Memang perjalanan Belanda ke final 74 itu hebat. Cruyff dengan timnya mencetak banyak gol dan tidak pernah kebobolan. Kiper Jongbloed, Krol, Hulshoff, Neeskens, Rep, van Hanegem dan lain-lainnya memang mengagumkan. Tetapi saya melihat mereka tetaplah kesebelasan yang punya kelemahan. Kelemahan mereka menurut saya adalah pada ketidakstabilan diri mereka. Terlalu banyak bintang justru menurut saya merupakan kelemahan mereka. Saya selalu merasa jauh sebelum final dimulai bahwa kekuatan Jerman Barat sebagai tim adalah jauh lebih hebat. Jerman Barat menang menurut saya dalam kekompakan dan usaha maksimal bersama sebagai suatu bangsa. Ketika menit awal Belanda leading saya tetap tenang. Akhirnya Jerman Barat yang menang dengan skor 2-1. Suatu trauma bagi Cruyff dan Belanda pada umumnya yang menurut saya tidak pernah hilang dari jidat mereka sampai hari ini. Lihat saja kejuaraan Eropa 2008 yang lalu. Begitu sombongnya pencinta Belanda bilang bahwa Belanda tinggal memilih lawan untuk di final nanti (untuk kemudian akan dihancurkan pula oleh Belanda). Semua ini karena rekor yang mengagumkan di awal. Ternyata keok kepada Rusia. Kelihatannya Belanda menjadi spesialis hebat di awal tapi rapuh di ujung. Yah semoga sajalah tahun ini bisa sembuh.

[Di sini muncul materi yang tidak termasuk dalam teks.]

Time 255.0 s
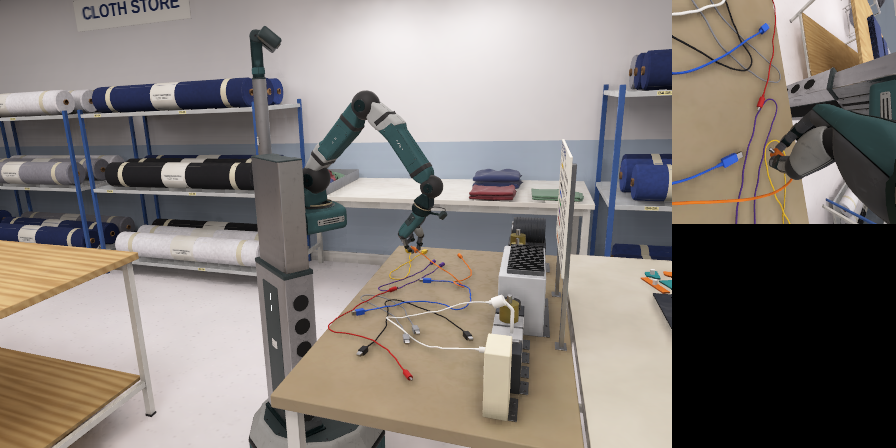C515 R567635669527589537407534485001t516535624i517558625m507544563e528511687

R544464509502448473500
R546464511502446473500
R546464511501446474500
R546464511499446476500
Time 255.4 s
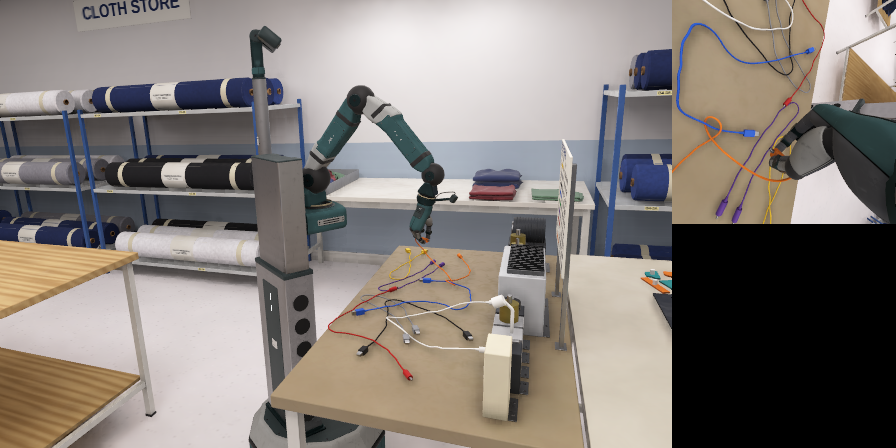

Tahun 78 saya menonton final di Argentina sebagai mahasiswa S1 di Bandung. Itu adalah masa yang memorable karena kampus saya sedang tidak normal berkenaan dengan bentrok demo besar-besaran saat itu. Ada kelas-kelas yang menyelenggarakan proses belajar mengajar dengan TV siaran terbatas. Jadi hanya 1 dosen yang mengajar tapi disiarkan ke banyak kelas. Kita melihat dosen mengajar kita melalui tv. Betapa shocknya dosen melihat dari monitor feedbacknya para mahasiswa mengerubungi tv yang terletak di ujung setiap kelas yang diganti channelnya untuk melihat siaran piala dunia. Sejak saat itulah program TVST di kampus saya diganti dengan single channel dan akhirnya gagal total.
Jerman keok. Di final Belanda yang "kelihatannya hebat" dipurukkan oleh duet Argentina Mario Kempes dan Leopoldo Luque.

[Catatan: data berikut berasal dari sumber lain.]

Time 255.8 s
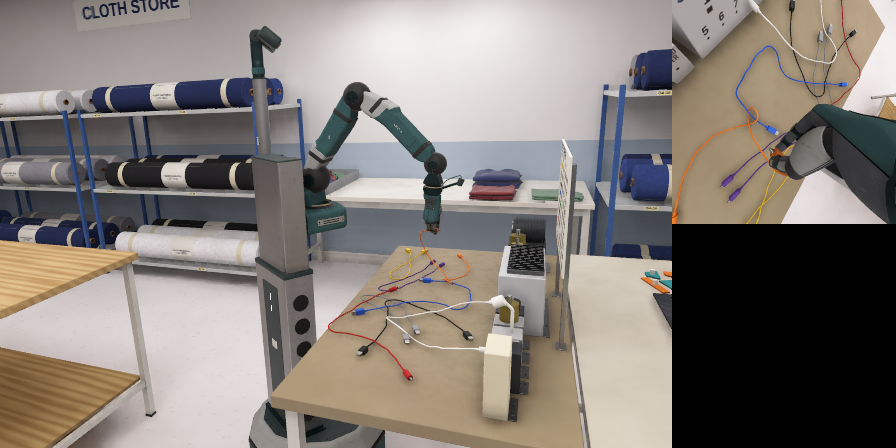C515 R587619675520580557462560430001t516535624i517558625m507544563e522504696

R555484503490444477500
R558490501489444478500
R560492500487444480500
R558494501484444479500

Tahun 82 saya berharap banyak tetapi Jerman di final dikalahkan oleh Italia 3-1. Saya menonton pada tingkat akhir di perkuliahan.

Tahun 86 Jerman dikalahkan Argentina 3-2 di menit-menit akhir (berawal dari umpan silang yang hebat dari Maradona). Waktu itu saya telah memulai karir dalam bekerja.

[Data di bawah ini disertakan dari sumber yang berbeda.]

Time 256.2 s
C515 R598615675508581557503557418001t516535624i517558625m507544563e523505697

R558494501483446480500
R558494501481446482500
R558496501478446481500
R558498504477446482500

Tahun 90 Jerman menjadi juara dunia mengalahkan Argentina 1-0 (Maradona menangis tersedu-sedu). Waktu itu saya dalam persiapan menuju pernikahan.

Tahun 94 dan 98 adalah tahun kelam bagi Jerman. Semua saya tonton dalam rona kehidupan yang berbeda di mana anak-anak beranjak besar dan perubahan karir dari bekerja profesional menjadi dosen.

Tahun 2002 Jerman kalah lagi di final kepada Brazil (2-0). Gol dicetak oleh Ronaldo dan Rivaldo (dikenal dengan sebutan Ro-Ro). Saya memegang sebuah jabatan tinggi di sebuah universitas.

Tahun 2006 Jerman dikalahkan di semi final oleh Italia dalam pertandingan yang dramatis.

Demikianlah piala dunia. Dia terus bergulir. Entah mengapa rasanya saya melihatnya seperti pilar-pilar berjarak sama yang dihiasi oleh ornamen-ornamen dan tumbuhan menjalar yang membuat pilar-pilar itu indah. Nama ornamen-ornamen itu, "kehidupan saya."